広い意味では、相続人が被相続人の遺志により寄付することのほかに、生命保険・信託による寄付も含まれます。

「社会に貢献したい」「誰かを応援したい」と思っていても、生前の寄付には大きなハードルがあることも。

なぜなら、死ぬまで生活のためにあとどのくらいのお金が必要なのかわからず、寄付することに躊躇してしまうからです。

その点、遺贈寄付は亡くなったあとに残った財産から寄付できるため、生前の生活に必要なお金の心配はいりません。

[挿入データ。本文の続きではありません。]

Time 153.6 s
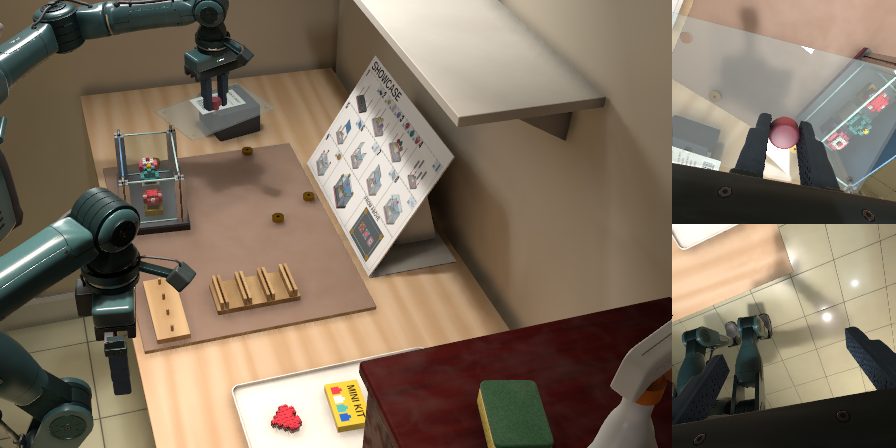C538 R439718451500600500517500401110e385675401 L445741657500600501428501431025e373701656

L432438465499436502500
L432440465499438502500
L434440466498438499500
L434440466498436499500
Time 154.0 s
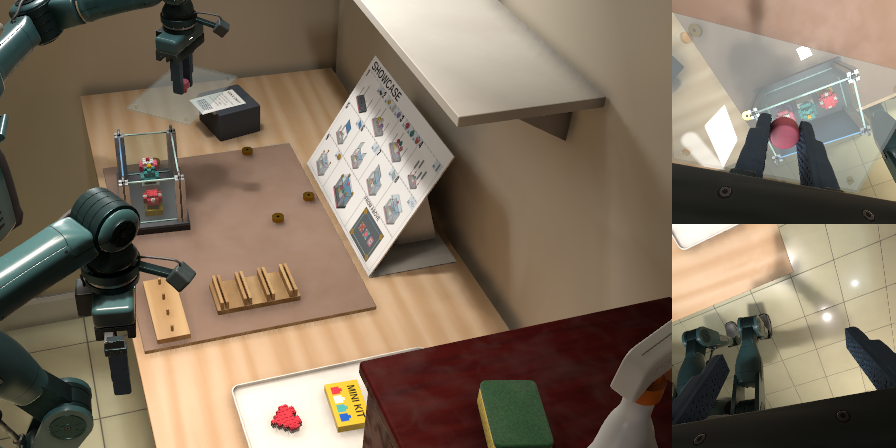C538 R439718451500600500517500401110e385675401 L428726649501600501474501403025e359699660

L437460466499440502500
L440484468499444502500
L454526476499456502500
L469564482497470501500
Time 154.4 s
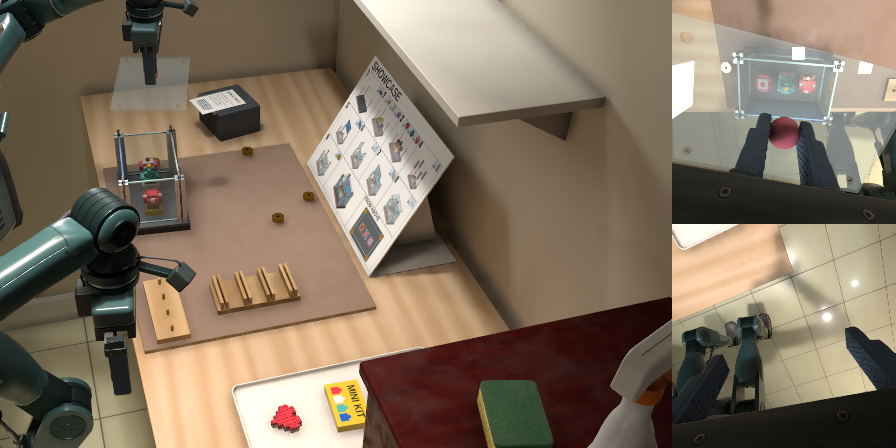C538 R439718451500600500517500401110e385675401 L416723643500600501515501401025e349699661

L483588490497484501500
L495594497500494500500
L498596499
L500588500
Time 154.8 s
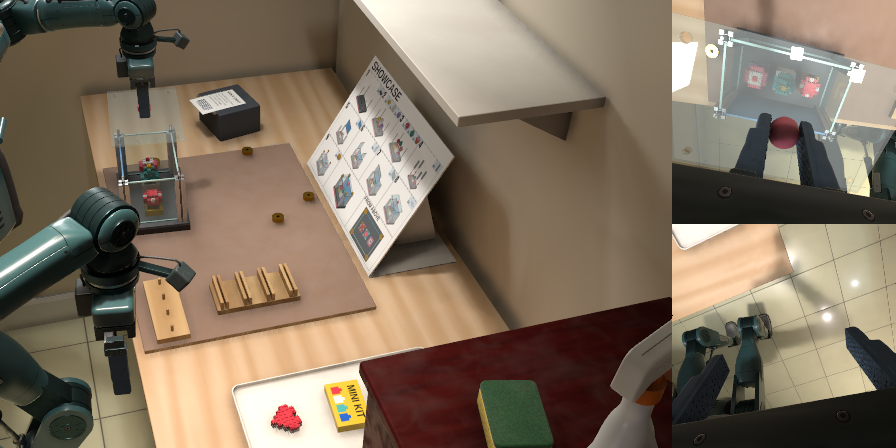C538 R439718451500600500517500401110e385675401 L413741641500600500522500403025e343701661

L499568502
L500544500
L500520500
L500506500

ここでは、次の3つの遺贈寄付について順に解説します。

  • 遺言によって遺産を寄付すること
  • 相続人が被相続人の遺志により寄付をおこなうこと
  • 生命保険・信託により寄付をすること

1-1 遺言によって遺産を寄付すること

生前に遺言書を書いておき、遺言書に従って自分が寄付したい団体(個人)に遺産を寄付することです。

遺贈寄付のやり方には、以下の2つがあります。

  • 特定遺贈
  • 包括遺贈

それぞれ解説します。

①特定遺贈

特定遺贈とは、財産を特定しておこなう遺贈のこと。

たとえば「Aの不動産をBに譲る」とか、「C銀行の預金300万円をDに譲る」などと遺言書に書いて遺贈するのです。

この場合、特定遺贈の受取人(受遺者)は、遺産分割協議の参加なしで遺産を受けとれます。

また、被相続人の負債を受け取ることもありません。

しかし遺言書を書いてから時間が経ってしまい、記載したお金(物)がなくなったときは、遺贈寄付が成り立たなくなります。

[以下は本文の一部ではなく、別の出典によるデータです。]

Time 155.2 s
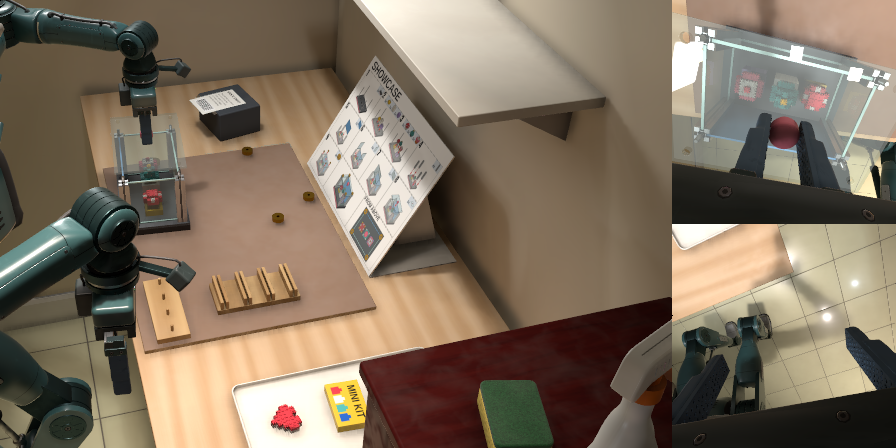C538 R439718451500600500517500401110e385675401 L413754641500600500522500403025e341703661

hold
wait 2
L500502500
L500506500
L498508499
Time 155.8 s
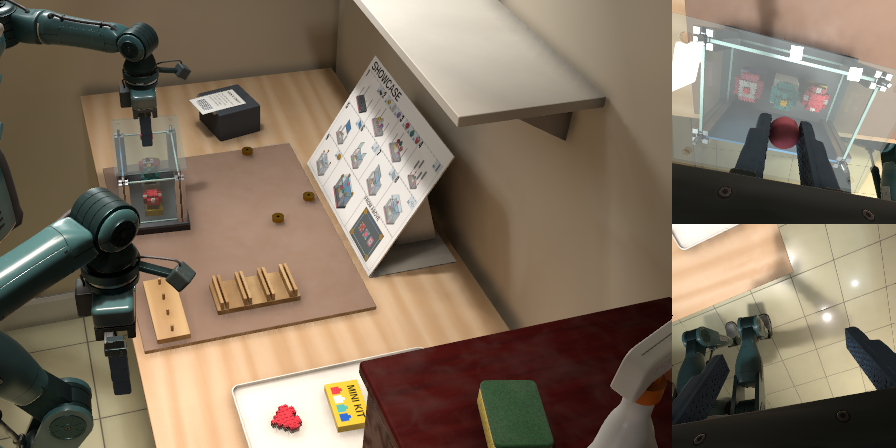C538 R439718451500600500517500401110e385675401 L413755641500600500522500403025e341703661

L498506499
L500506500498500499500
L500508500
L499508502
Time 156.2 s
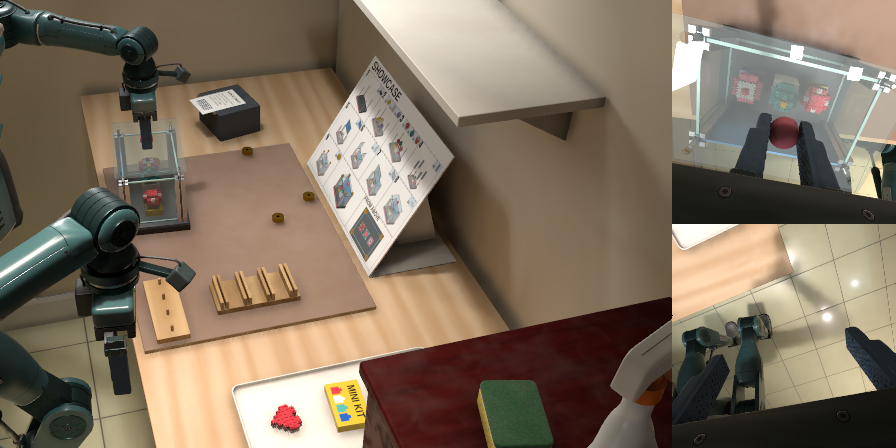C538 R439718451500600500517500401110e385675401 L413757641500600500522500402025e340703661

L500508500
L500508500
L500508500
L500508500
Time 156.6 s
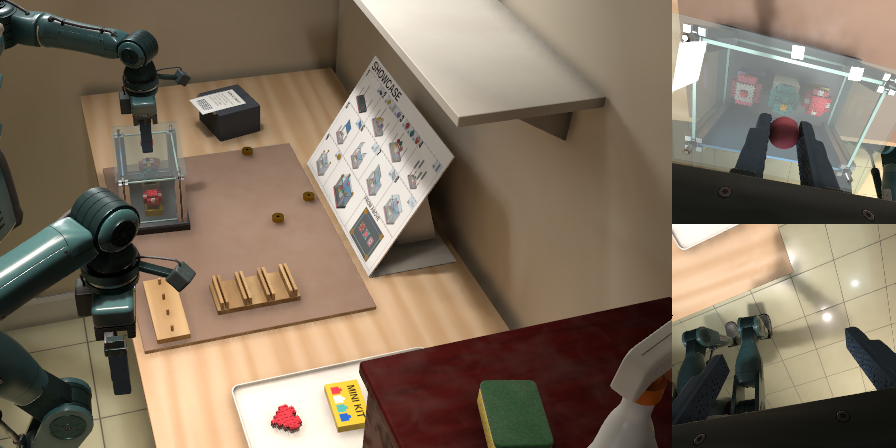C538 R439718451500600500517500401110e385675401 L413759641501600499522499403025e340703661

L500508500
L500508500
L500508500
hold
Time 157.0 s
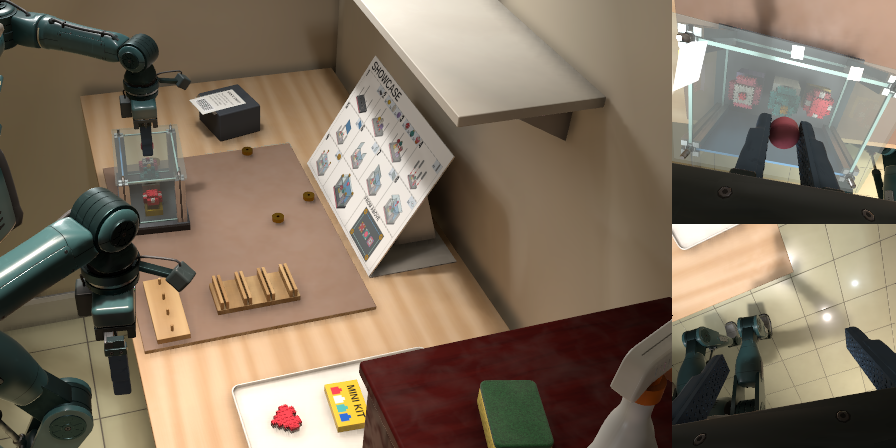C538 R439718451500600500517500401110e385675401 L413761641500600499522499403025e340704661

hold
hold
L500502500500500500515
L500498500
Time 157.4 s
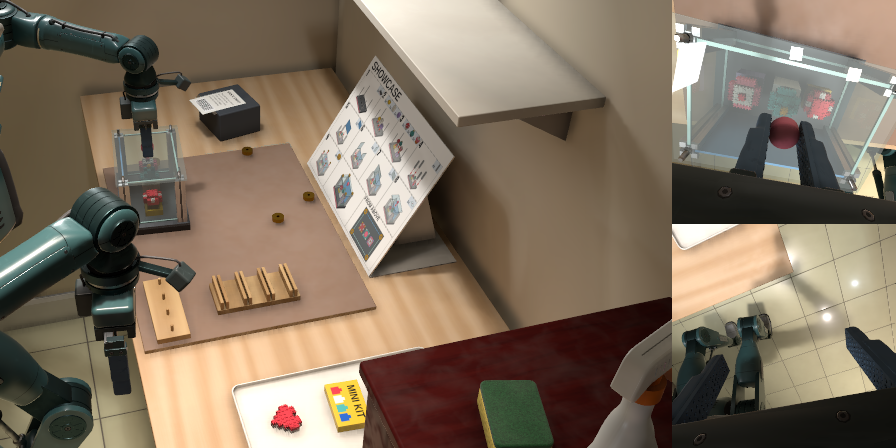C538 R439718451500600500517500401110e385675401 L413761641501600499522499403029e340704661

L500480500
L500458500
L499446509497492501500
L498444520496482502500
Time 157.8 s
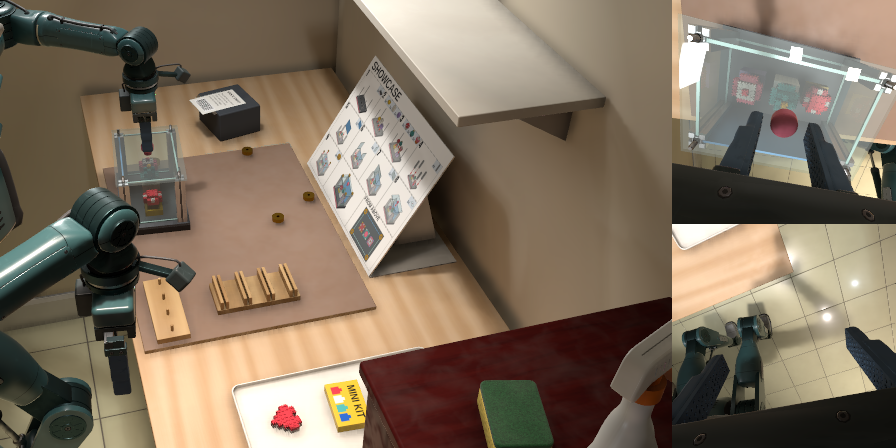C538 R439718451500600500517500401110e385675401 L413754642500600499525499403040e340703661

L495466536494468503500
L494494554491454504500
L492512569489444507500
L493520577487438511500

「A銀行の預金300万円をBに遺贈する」と遺言書に書いていたとしても、死ぬまでにA銀行の預金300万円を使い切っていれば遺贈寄付はできません。

②包括遺贈

包括遺贈とは、財産内容を特定せずに遺産の割合を指定しておこなう遺贈のこと。

たとえば「財産の50%をAに遺贈する」とか、「財産のすべてをBに遺贈する」などと遺言書に記載して遺贈寄付するのです。

包括遺贈は、他の相続人と同じ権利や義務を負うことになり、遺産分割協議にも参加する必要があります。

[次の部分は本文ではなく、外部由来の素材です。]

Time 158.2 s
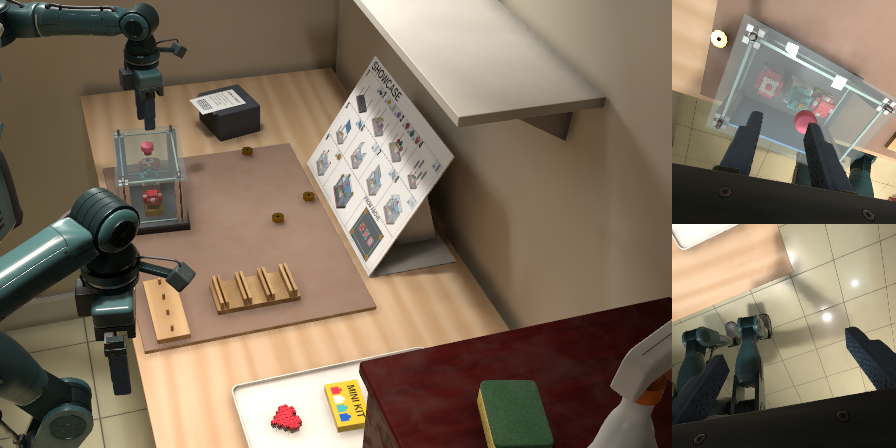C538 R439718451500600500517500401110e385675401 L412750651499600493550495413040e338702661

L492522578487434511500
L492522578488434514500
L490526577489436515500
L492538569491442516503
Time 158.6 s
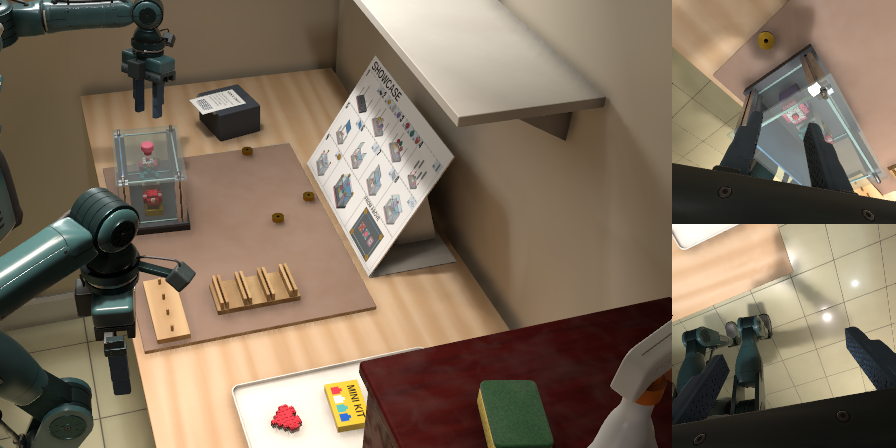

【関連記事】遺産分割調停に必要な費用とは?相場・手続き方法を解説

相続財産の中に借金が含まれていれば、マイナスの財産も引き受けなければなりません。

1-2 相続人が被相続人の遺志により寄付をおこなうこと

被相続人の遺志を受け継いで、相続人が遺贈寄付をおこなうものです。

被相続人は、どの団体(個人)に寄付したいのかを、相続人に対してエンディングノート(終活ノート)や手紙、直接言葉などで依頼します。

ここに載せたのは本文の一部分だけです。